The C-130 typically requires about 3000 of runway for landing and takeoff. Amjadieh afforded something closer to 100 yards. Like something from an adolescent boy’s imagination, the solution called for festooning the propeller plane with “lift rockets slanting downward, slowdown rockets facing forward, missile motors facing backward, and still more rockets to stabilize the plane as it touched down,” according to a CNN account of the Jane‘s report (which does not appear to be online).

Perhaps not shockingly, a Credible Sport test plane would quickly crash, when, on October 29, 1980, a confused pilot prematurely fired one of the rocket engines at low altitude, tearing off the plane’s right wing. (There were no casualties.) You can see an amazing video of it here:

[youtube=http://www.youtube.com/watch?v=5gXfK4ypirI]

Incredibly, the planning continued anyway, and was abandoned only after Iran’s government announced that it would release the hostages, who were returned in January 1981.

It’s a wonder Honey Badger went as far as it did. A second rescue attempt would have meant finding  the hostages, who—despite Brzezinski’s reference to storming the embassy—were moved to disparate new locations after the first mission’s failure, as Carter notes In his 1995 memoir Keeping Faith:

“After the captive Americans were dispersed to several secret locations, they were kept under heavy guard and also moved from place to place in order to keep them concealed from us,” he wrote. “Even with a maximum intelligence effort, there was no way to tell exactly where all of them were.”

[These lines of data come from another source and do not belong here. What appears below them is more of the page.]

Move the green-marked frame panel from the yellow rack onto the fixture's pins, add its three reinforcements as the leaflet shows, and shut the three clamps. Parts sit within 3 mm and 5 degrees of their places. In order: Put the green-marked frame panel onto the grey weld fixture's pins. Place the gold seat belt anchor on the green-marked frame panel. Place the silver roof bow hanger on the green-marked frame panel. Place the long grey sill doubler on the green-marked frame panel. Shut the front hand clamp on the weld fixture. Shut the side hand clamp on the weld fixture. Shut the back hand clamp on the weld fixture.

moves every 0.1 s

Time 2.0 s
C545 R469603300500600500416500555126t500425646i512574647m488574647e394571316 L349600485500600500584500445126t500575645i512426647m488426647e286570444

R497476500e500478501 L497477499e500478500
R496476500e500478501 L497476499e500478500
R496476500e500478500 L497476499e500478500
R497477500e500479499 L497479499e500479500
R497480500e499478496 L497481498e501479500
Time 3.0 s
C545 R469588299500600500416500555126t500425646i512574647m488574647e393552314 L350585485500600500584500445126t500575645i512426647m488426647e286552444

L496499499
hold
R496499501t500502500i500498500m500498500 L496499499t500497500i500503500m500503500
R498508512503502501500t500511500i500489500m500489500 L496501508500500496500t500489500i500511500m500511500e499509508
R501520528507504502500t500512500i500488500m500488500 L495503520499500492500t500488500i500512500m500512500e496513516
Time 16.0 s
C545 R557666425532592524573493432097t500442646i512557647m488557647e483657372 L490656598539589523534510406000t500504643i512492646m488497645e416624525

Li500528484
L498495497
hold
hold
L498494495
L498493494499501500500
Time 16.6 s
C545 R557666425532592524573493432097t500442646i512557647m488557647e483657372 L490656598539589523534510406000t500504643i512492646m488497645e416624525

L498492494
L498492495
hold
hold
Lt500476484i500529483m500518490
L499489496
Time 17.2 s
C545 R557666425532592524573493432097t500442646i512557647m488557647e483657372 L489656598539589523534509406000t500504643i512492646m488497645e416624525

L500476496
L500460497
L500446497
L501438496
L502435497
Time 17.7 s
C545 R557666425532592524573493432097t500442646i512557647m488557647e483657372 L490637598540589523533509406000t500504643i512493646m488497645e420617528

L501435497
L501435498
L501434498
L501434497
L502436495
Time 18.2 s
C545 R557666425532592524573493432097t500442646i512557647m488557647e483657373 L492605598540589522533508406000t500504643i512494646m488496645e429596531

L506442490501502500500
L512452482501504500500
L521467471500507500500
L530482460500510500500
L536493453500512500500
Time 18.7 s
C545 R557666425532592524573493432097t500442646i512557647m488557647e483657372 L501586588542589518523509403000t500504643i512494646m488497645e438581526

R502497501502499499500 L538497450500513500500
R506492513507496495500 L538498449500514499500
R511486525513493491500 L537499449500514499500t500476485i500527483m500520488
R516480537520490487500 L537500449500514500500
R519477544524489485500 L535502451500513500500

Even if they could be found, the risk to their lives would surely be much higher than before. But U.S. officials who pushed Honey Badger and Credible Sport may have been thinking less about a realistic rescue operation than a nightmare scenario. Thigpen writes that the planning offered a last-resort contingency in case Iran began executing the hostages without provocation, requiring some kind of American intervention, however desperate. Fortunately for all involved, it never came to that.